A biological agent would be released clandestinely, probably in the form of an aerosol, Henderson said. People would fall ill over time, and the consequences of such an attack would be national, even international, in scope.

In routine emergencies, traditional first responders include fire, police, and rescue personnel, who work on evacuation, decontamination, and recovery, Henderson said. But in a biological attack, medical personnel would be the first to learn about the attack, and then not until several weeks after the release of the agent when people started to become ill. Because our public health infrastructure is poor, he said, consequences could be disastrous.

The work of his office, however, has begun to improve the odds, Henderson said. Formed two months after the September 11 attacks, the Office of Public Health Preparedness has already distributed $1 billion to the states. This has helped establish community links among emergency rooms, police, and local and state officials. The office is working to establish 180 laboratories that can test for various microorganisms. At present, 200 million doses of smallpox vaccine are available, compared to 90,000 doses on September 11. A new anthrax vaccine should be on the market in two years. The office is also working with health authorities around the world, and it has mounted a research program on the life cycle of various organisms and the immune mechanisms of humans.

The new systems have already been put to the test, and passed with high grades.

"With the West Nile virus striking as it did this year, it showed that the systems the states have set up are working. It was a reaffirmation of what we needed to do," Henderson said.

Henderson ended his lecture with a brief history of smallpox.

The U.S. ended smallpox vaccination in 1972, so no one under the age of 30-or 45 percent of the U.S. population-has been vaccinated, Henderson said. By 1980, the disease had been eradicated worldwide, and vaccine production stopped. The current thinking is that a single, 30-year-old vaccine will no longer protect a person, Henderson said, so "we have a large number of susceptible people."

And because smallpox can be transmitted from a vaccinated person to an unvaccinated one, the decision to be vaccinated "is not just a personal decision, it's a societal decision," Henderson said.

Smallpox is a serious, deadly disease; 30 percent of unvaccinated people who contract the disease die.
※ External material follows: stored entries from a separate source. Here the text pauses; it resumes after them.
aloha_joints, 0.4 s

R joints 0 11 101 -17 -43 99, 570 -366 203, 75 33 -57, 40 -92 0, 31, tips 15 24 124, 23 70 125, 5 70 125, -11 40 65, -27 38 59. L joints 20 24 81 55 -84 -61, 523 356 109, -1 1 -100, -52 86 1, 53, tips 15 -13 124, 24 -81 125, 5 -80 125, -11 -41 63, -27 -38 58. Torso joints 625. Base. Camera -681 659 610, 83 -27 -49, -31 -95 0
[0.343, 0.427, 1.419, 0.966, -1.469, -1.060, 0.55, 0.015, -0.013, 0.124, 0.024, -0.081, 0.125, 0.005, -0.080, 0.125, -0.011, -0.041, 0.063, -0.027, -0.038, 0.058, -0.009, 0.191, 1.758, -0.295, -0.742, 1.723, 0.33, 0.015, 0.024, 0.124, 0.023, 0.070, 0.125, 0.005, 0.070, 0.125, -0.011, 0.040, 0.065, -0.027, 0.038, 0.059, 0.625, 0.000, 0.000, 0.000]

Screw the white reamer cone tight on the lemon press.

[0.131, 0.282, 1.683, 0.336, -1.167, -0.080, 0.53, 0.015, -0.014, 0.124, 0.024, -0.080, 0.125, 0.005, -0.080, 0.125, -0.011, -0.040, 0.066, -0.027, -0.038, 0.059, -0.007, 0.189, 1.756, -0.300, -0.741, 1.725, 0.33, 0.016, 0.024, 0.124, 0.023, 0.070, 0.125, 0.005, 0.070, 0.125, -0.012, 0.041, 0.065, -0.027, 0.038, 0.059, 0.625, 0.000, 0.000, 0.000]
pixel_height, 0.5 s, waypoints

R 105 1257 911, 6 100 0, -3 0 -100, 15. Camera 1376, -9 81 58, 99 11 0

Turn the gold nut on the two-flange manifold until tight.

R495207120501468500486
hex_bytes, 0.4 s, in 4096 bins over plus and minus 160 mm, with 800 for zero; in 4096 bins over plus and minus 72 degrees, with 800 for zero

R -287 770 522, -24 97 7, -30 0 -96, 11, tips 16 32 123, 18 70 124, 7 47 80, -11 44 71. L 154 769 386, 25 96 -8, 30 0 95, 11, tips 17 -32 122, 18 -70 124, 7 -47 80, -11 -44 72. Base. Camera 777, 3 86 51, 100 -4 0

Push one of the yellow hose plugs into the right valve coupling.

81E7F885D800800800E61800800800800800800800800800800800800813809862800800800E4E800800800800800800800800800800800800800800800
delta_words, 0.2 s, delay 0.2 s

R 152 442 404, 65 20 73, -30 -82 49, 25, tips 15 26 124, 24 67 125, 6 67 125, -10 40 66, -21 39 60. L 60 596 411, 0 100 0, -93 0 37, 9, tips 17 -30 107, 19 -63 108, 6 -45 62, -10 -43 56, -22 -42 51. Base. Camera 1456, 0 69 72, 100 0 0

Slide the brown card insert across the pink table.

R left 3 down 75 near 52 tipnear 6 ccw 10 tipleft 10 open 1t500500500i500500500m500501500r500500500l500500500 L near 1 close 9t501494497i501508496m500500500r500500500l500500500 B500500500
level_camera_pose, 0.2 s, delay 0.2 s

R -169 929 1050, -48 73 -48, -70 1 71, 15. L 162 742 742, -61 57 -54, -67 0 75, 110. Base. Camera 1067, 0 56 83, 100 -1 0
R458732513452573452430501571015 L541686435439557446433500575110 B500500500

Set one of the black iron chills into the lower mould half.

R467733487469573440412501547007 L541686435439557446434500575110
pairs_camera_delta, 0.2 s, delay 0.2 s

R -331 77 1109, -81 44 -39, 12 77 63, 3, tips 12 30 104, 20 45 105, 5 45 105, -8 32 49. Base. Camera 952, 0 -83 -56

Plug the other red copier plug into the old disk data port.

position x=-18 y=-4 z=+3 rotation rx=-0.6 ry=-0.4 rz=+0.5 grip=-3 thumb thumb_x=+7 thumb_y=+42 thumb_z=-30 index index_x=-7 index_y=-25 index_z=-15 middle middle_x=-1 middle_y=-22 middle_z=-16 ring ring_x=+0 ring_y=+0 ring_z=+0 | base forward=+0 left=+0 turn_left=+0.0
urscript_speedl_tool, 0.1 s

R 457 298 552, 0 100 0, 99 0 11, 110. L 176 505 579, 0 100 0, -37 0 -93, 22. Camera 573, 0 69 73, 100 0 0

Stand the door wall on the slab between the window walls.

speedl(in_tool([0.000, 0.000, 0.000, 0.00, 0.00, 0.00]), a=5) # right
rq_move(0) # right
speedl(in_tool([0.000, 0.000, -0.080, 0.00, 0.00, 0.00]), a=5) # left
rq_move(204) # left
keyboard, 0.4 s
But the vaccine also has problems. One person per million who receives the vaccine dies, and 25 people per million have severe complications. People at risk for serious complications include those with eczema or immune deficiencies.
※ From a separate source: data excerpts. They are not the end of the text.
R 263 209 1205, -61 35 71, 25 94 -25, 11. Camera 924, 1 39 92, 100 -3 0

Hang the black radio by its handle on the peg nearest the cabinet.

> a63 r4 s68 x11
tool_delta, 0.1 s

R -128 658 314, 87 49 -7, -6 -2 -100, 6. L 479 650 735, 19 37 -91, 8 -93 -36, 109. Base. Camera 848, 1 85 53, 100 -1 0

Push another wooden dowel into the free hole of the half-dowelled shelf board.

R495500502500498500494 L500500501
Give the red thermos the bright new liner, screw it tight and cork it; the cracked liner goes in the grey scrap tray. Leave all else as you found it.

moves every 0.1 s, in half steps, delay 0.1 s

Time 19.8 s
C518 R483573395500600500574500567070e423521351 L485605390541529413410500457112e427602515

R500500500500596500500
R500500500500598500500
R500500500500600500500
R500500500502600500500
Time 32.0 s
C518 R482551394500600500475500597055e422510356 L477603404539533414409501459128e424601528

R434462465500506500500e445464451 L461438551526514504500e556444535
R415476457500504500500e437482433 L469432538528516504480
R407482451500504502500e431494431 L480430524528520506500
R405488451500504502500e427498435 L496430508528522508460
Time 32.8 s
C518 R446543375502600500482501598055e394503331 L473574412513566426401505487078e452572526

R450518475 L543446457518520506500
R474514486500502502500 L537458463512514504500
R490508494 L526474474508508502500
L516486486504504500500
Between 10 and 12 days after exposure to smallpox, a person will develop a very high fever, which lasts for about two days, Henderson said. A rash then appears on the face and in the mouth. Transmission of the disease is possible once the rash appears, but the stricken person is by then so debilitated that they must be confined to bed.

"So smallpox spreads within families or in hospitals," Henderson said. "The idea of having an infected terrorist come in and spread smallpox is a very unrealistic scenario."

Henderson left the audience without clear answers to the paradoxes of our time.

"We're making great strides in biology which lead us to more vaccines. But at the same time, we open the door to building more virulent weapons. How do we handle this? We can't strangle science by limiting publication on advances that might lead to cures," he said. "The problem will be with us always. We'll never get the genie of biological science back into the bottle.

"Every night I wonder if there isn't something more we could do to be prepared when the next shoe drops."